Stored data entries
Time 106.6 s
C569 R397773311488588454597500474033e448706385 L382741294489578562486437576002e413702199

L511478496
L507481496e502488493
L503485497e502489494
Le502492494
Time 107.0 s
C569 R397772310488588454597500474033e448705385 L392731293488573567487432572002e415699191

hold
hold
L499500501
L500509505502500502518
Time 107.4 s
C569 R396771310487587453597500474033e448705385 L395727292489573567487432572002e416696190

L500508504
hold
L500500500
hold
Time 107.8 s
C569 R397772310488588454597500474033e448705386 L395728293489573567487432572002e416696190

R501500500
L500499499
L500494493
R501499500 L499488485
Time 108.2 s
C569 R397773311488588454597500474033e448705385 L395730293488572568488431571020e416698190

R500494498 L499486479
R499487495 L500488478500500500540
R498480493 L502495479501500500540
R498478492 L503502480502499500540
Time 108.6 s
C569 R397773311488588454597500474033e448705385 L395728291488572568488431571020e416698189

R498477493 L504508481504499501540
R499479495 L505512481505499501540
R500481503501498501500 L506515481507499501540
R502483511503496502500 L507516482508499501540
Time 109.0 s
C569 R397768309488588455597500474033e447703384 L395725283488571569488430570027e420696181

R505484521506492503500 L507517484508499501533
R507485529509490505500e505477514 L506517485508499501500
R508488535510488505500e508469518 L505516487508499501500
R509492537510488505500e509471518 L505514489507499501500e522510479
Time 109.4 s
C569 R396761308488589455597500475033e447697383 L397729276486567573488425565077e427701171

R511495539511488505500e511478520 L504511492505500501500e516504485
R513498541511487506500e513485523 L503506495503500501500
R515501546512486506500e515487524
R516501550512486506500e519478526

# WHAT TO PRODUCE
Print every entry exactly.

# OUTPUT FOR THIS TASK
Time 106.6 s
C569 R397773311488588454597500474033e448706385 L382741294489578562486437576002e413702199

L511478496
L507481496e502488493
L503485497e502489494
Le502492494
Time 107.0 s
C569 R397772310488588454597500474033e448705385 L392731293488573567487432572002e415699191

hold
hold
L499500501
L500509505502500502518
Time 107.4 s
C569 R396771310487587453597500474033e448705385 L395727292489573567487432572002e416696190

L500508504
hold
L500500500
hold
Time 107.8 s
C569 R397772310488588454597500474033e448705386 L395728293489573567487432572002e416696190

R501500500
L500499499
L500494493
R501499500 L499488485
Time 108.2 s
C569 R397773311488588454597500474033e448705385 L395730293488572568488431571020e416698190

R500494498 L499486479
R499487495 L500488478500500500540
R498480493 L502495479501500500540
R498478492 L503502480502499500540
Time 108.6 s
C569 R397773311488588454597500474033e448705385 L395728291488572568488431571020e416698189

R498477493 L504508481504499501540
R499479495 L505512481505499501540
R500481503501498501500 L506515481507499501540
R502483511503496502500 L507516482508499501540
Time 109.0 s
C569 R397768309488588455597500474033e447703384 L395725283488571569488430570027e420696181

R505484521506492503500 L507517484508499501533
R507485529509490505500e505477514 L506517485508499501500
R508488535510488505500e508469518 L505516487508499501500
R509492537510488505500e509471518 L505514489507499501500e522510479
Time 109.4 s
C569 R396761308488589455597500475033e447697383 L397729276486567573488425565077e427701171

R511495539511488505500e511478520 L504511492505500501500e516504485
R513498541511487506500e513485523 L503506495503500501500
R515501546512486506500e515487524
R516501550512486506500e519478526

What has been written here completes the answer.